The behavior is governed more and more by the appetitive and aversive consequences of this, something that will cause the minor to increase or decrease the behavior in question. The skills acquired are refined with the use , and the game behavior is added as a behavior test.
3. Social stadium
This last stage appears during adolescence and lasts the rest of the subject's life , and in it arise and become increasingly important social responses of the environment as the main cause and determinant of behavior.
This is where habits and styles of behavior more or less regular arise, derived from operant conditioning in which the main reinforcer is the social. Also includes old age, in which the behavior changes in order to meet the difficulties arising from aging and deterioration of the body.
Application in the educational field
Bijou's empirical behaviorism focuses broadly on the evolutionary process and human development, with which it has been especially linked with childhood and has found an applicability in the educational field. In fact, Bijou's own work was largely based on employing behavioral methods and conditioning for promote the learning of children in schools , both in the cases in which they could follow ordinary schooling and in those that presented difficulties for it.
It was based on the idea that it is necessary to monitor the performance and development of learning continuously, as well as the idea of the importance of the teacher as a transmitter of knowledge and the need to decide what, how and when to apply them (remember that for most behaviorism the subject is passive in the generation of the association).
Also, they must be taken into account the background and the consequences of the subject's behavior and try to control the stimuli in order to direct the learning of the behaviors. It is also proposed to work with parents in order to encourage them to provide educational guidelines and enriching environments for the child.

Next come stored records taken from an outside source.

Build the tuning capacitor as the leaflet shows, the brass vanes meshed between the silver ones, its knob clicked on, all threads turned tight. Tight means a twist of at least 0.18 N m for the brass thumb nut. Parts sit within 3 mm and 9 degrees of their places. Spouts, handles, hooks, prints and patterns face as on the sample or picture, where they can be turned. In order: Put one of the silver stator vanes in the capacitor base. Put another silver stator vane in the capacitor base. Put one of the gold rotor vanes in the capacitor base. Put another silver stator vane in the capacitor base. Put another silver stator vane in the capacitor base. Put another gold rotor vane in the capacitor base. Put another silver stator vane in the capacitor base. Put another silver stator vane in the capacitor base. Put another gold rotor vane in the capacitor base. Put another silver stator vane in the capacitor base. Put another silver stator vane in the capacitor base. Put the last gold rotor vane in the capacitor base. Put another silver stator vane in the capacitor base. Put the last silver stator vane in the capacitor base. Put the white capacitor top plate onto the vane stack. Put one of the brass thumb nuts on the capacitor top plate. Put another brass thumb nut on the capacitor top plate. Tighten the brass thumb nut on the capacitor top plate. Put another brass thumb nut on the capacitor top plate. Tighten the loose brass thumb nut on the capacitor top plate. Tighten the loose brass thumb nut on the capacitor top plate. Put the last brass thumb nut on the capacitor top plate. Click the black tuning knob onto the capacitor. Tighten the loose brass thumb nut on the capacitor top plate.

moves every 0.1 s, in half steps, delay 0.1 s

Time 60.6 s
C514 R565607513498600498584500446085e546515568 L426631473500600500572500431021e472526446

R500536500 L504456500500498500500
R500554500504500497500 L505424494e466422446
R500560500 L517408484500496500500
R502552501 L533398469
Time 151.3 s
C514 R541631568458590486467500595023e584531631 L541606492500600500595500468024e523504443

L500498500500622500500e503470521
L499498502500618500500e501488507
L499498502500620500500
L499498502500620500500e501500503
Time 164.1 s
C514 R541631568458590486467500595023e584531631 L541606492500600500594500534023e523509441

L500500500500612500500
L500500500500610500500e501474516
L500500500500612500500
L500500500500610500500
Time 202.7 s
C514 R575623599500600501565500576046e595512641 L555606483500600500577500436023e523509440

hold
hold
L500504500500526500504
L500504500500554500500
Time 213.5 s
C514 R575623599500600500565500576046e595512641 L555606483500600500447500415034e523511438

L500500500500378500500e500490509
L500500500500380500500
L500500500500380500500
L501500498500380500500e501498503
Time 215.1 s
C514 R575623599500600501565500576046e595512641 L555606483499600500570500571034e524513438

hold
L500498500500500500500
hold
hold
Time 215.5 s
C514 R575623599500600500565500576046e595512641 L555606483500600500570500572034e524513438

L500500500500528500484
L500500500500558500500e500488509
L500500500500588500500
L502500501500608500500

Although this view does not take into account the existence of cognitive and volitional aspects, or the role of motivation and the search for a meaning to what has been learned, and as a theory has been overtaken by other currents that do take them into account, the truth is that that the empirical behaviorism of Bijou has contributed to generate one of the first educational models directed on the basis of what was considered a learning methodology based on the scientific study of human behavior.
- Mills, J. A. (2000). Control: A History of Behavioral Psychology. New York University Press.